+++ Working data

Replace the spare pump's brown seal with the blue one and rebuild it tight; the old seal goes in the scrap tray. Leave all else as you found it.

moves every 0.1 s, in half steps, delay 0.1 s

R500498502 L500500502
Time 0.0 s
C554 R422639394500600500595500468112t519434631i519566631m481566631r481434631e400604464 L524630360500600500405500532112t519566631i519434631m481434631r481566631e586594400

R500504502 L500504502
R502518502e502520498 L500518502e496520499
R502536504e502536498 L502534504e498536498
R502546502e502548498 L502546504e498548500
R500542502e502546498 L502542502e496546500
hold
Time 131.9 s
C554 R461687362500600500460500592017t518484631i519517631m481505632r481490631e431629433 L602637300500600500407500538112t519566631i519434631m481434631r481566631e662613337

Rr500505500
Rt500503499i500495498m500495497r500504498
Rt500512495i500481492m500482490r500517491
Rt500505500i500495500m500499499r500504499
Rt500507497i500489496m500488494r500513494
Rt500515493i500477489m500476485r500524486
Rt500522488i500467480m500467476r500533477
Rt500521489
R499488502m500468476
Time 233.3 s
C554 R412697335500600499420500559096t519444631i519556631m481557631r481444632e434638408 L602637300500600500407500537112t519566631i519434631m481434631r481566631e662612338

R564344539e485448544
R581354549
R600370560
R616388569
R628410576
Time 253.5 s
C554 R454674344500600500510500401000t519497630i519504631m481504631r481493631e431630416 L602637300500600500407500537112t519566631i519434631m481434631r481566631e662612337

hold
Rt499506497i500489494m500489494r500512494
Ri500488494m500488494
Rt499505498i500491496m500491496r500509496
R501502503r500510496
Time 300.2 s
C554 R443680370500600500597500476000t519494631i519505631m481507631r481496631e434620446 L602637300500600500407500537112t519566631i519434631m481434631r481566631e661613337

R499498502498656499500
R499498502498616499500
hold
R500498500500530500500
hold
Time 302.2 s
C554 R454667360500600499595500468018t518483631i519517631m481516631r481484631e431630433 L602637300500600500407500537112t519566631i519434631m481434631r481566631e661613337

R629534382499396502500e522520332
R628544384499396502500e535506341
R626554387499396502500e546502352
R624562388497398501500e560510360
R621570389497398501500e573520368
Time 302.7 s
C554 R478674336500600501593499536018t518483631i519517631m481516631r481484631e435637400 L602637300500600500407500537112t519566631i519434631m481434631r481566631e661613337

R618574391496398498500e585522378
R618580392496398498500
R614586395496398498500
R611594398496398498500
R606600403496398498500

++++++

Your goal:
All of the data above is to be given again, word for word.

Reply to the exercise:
Replace the spare pump's brown seal with the blue one and rebuild it tight; the old seal goes in the scrap tray. Leave all else as you found it.

moves every 0.1 s, in half steps, delay 0.1 s

R500498502 L500500502
Time 0.0 s
C554 R422639394500600500595500468112t519434631i519566631m481566631r481434631e400604464 L524630360500600500405500532112t519566631i519434631m481434631r481566631e586594400

R500504502 L500504502
R502518502e502520498 L500518502e496520499
R502536504e502536498 L502534504e498536498
R502546502e502548498 L502546504e498548500
R500542502e502546498 L502542502e496546500
hold
Time 131.9 s
C554 R461687362500600500460500592017t518484631i519517631m481505632r481490631e431629433 L602637300500600500407500538112t519566631i519434631m481434631r481566631e662613337

Rr500505500
Rt500503499i500495498m500495497r500504498
Rt500512495i500481492m500482490r500517491
Rt500505500i500495500m500499499r500504499
Rt500507497i500489496m500488494r500513494
Rt500515493i500477489m500476485r500524486
Rt500522488i500467480m500467476r500533477
Rt500521489
R499488502m500468476
Time 233.3 s
C554 R412697335500600499420500559096t519444631i519556631m481557631r481444632e434638408 L602637300500600500407500537112t519566631i519434631m481434631r481566631e662612338

R564344539e485448544
R581354549
R600370560
R616388569
R628410576
Time 253.5 s
C554 R454674344500600500510500401000t519497630i519504631m481504631r481493631e431630416 L602637300500600500407500537112t519566631i519434631m481434631r481566631e662612337

hold
Rt499506497i500489494m500489494r500512494
Ri500488494m500488494
Rt499505498i500491496m500491496r500509496
R501502503r500510496
Time 300.2 s
C554 R443680370500600500597500476000t519494631i519505631m481507631r481496631e434620446 L602637300500600500407500537112t519566631i519434631m481434631r481566631e661613337

R499498502498656499500
R499498502498616499500
hold
R500498500500530500500
hold
Time 302.2 s
C554 R454667360500600499595500468018t518483631i519517631m481516631r481484631e431630433 L602637300500600500407500537112t519566631i519434631m481434631r481566631e661613337

R629534382499396502500e522520332
R628544384499396502500e535506341
R626554387499396502500e546502352
R624562388497398501500e560510360
R621570389497398501500e573520368
Time 302.7 s
C554 R478674336500600501593499536018t518483631i519517631m481516631r481484631e435637400 L602637300500600500407500537112t519566631i519434631m481434631r481566631e661613337

R618574391496398498500e585522378
R618580392496398498500
R614586395496398498500
R611594398496398498500
R606600403496398498500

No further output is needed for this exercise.